Demain, c’est loin. Vraiment si loin ? Il y a 10 ans, le Luxembourg était-il si différent d’aujourd’hui ? Qu’en sera-t-il dans 10 ans ?

En 10 ans (2009-2019), la population grandducale a augmenté de plus de 120.000 personnes (+ 24 %), dont plus de 40.000 Luxembourgeois, 110.000 emplois ont été créés (+ 32 %) et le nombre de travailleurs frontaliers est passé d’environ 150.000 à plus de 200.000 (+ 33 %). De ce point de vue, oui le Luxembourg a changé. Dans le même temps, l’accession à la propriété est demeurée le summum du parcours résidentiel, l’avènement de la voiture autonome comme moyen usuel de transport n’a pas encore eu lieu et, pour ce qui nous concerne le plus ici, la « fin du travail » n’a pas sonné – loin s’en faut... Ainsi, par bien des aspects, aujourd’hui a des allures d’hier.

Et dans 10 ans (2030) ?

Les statisticiens ne sont pas des cartomanciennes mais d’après les projections du STATEC (qui ne sont donc pas des prévisions), quelque 760.000 âmes pourraient peupler le pays (+ 20 %). En outre, environ 570.000 personnes y travailleraient (+ 18 %), parmi lesquelles on compterait entre 250.000 et 280.000 travailleurs frontaliers, suivant les hypothèses retenues par l’Institution. Finalement, le rythme du changement aurait tendance à décélérer. « Ouf » diront certains, « déjà » regretteront d’autres.

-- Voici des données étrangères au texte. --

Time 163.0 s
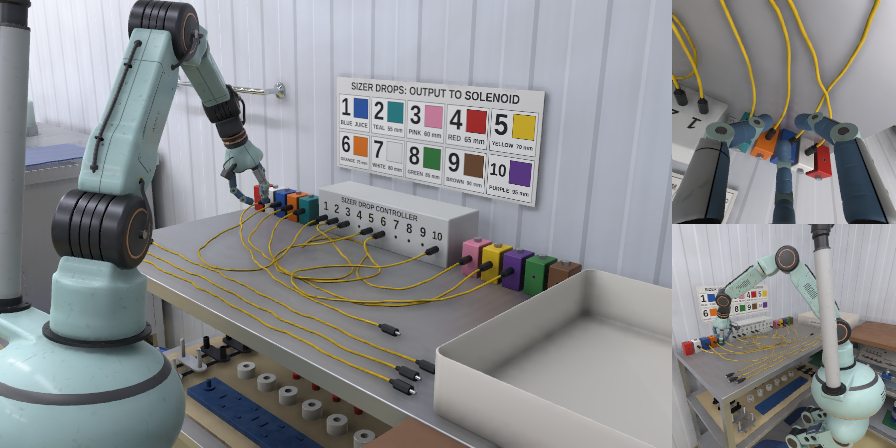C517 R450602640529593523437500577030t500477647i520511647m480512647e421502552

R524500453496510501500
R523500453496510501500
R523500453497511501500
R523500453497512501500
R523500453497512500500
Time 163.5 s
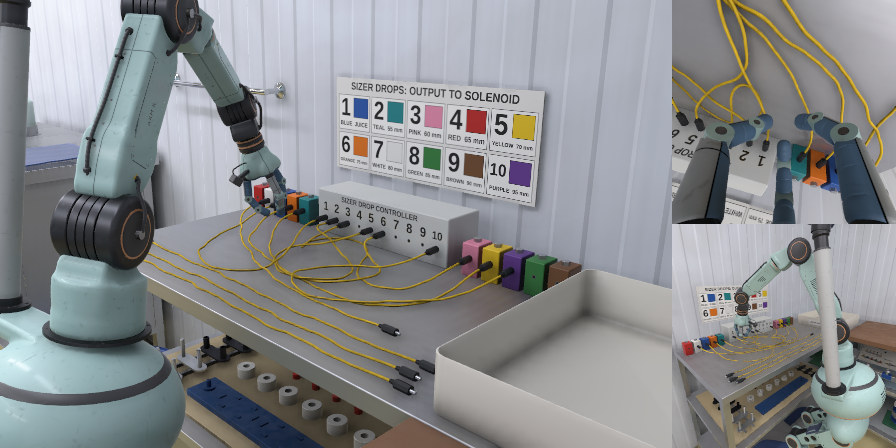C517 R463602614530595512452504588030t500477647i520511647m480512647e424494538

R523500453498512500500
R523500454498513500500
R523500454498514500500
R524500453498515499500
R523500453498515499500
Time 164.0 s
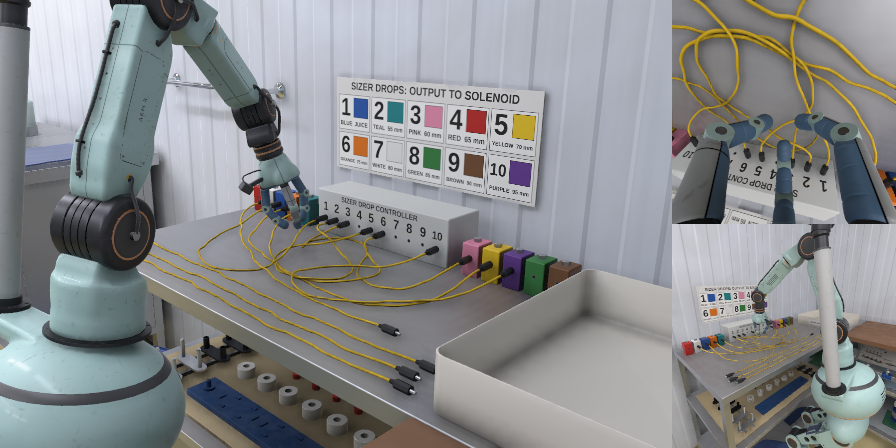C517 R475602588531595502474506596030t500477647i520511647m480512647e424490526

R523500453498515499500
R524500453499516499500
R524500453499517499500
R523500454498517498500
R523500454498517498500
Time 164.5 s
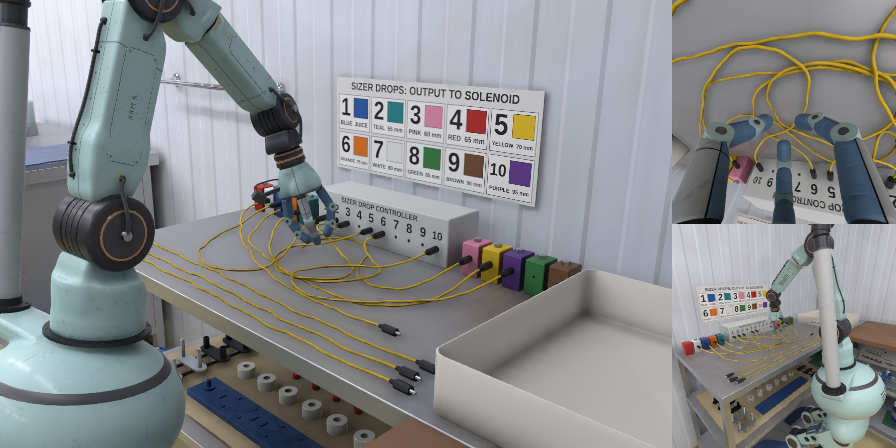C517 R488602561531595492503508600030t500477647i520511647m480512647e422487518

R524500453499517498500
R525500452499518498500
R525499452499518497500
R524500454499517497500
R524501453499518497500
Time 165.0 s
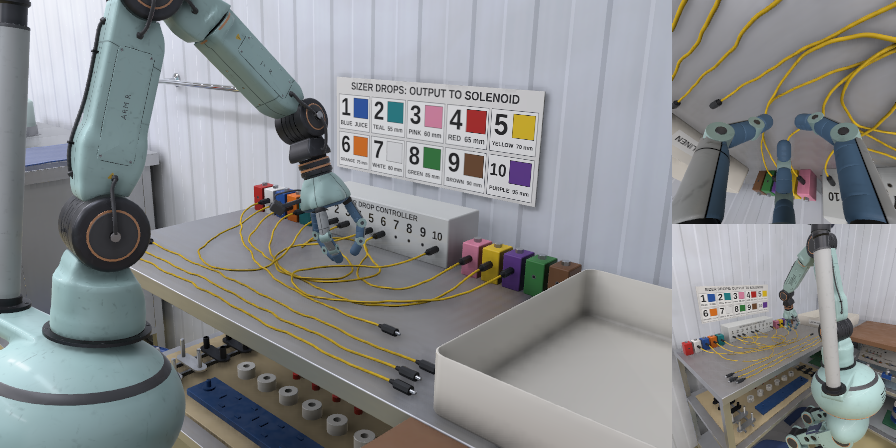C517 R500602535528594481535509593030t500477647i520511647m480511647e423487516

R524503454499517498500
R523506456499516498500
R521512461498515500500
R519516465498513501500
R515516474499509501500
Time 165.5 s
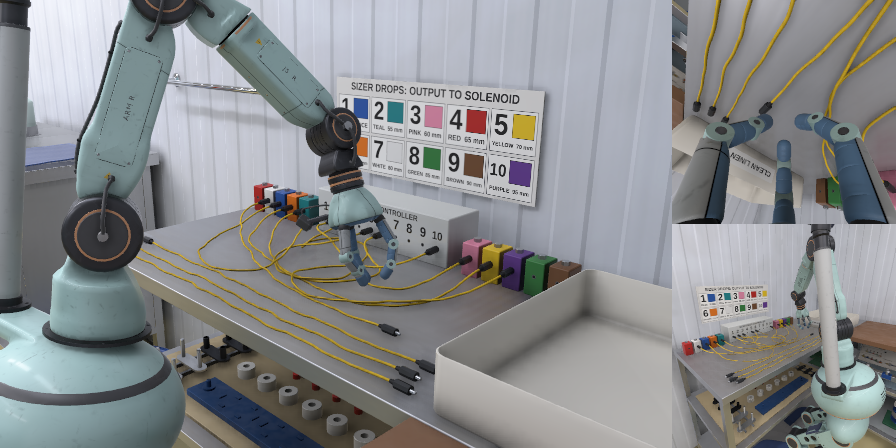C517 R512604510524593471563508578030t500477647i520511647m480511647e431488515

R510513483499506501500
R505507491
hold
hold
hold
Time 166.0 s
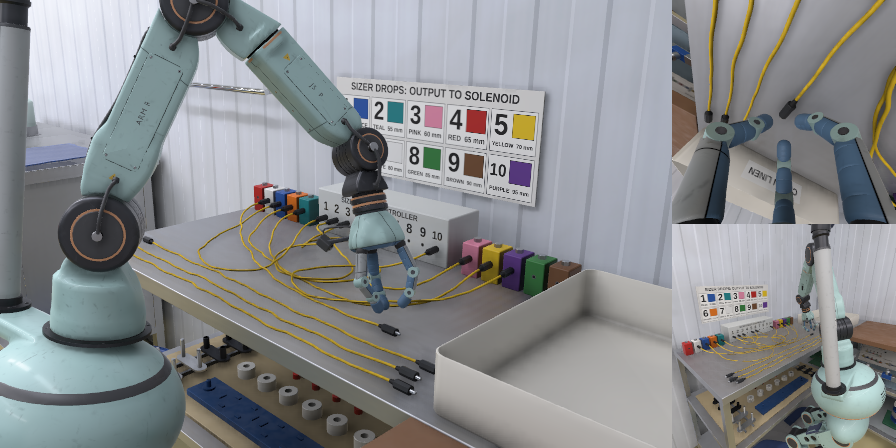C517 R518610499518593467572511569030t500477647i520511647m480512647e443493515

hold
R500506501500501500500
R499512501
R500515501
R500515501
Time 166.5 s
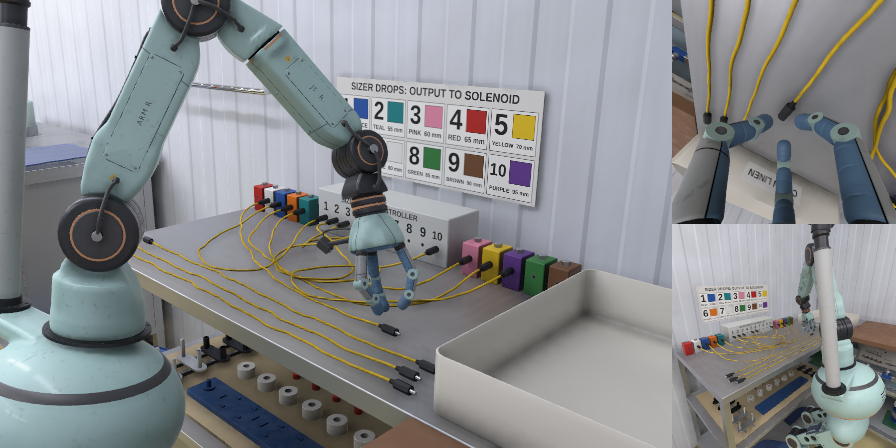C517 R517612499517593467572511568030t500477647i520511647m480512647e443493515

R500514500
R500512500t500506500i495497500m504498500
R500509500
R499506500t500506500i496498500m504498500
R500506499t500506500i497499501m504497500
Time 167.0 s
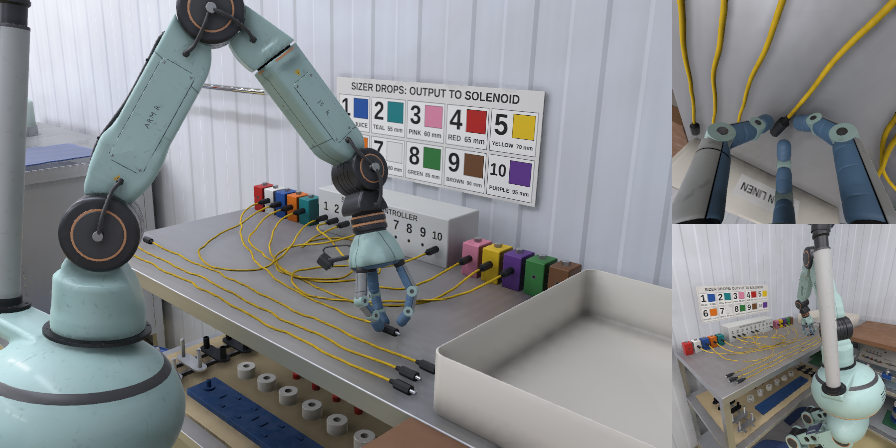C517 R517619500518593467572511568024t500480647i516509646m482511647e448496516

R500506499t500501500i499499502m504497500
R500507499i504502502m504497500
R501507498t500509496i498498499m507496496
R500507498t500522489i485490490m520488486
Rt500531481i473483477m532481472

Derrière ces données, un peu brutes, il y a les perceptions, les craintes et les aspirations de ce que pourrait être ce Luxembourg du futur.

Et s’il est une problématique qui a animé les débats d’amphitéâtre comme de comptoir ces dernières années, c’est bien celle du « futur du travail ». Robotisés tous azimuts ou « tous ubérisés », version anxiogène de l’enthousiaste « tous indépendants » ? Ces interrogations traduisent plusieurs dynamiques qui sont à l’oeuvre à des degrés très divers, chariant leur lot de croyances : l’automatisation qui transfigurerait le monde du travail ; la formation professionnelle continue (reskilling, upskilling) pour faire face aux besoins nouveaux et/ou à l’obsolescence de nos compétences ; l’uberisation qui généraliserait le statut d’indépendant et enfin la quête de sens dans le travail.

Face à la baisse du besoin en main-d’oeuvre faiblement qualifiée, il sera crucial de se préoccuper du maintien de son employabilité, ce qui passera par un « droit à » comme par un « devoir de » formation des salariés comme des entreprises... pour limiter le risque d’exacerber la polarisation sur le marché du travail.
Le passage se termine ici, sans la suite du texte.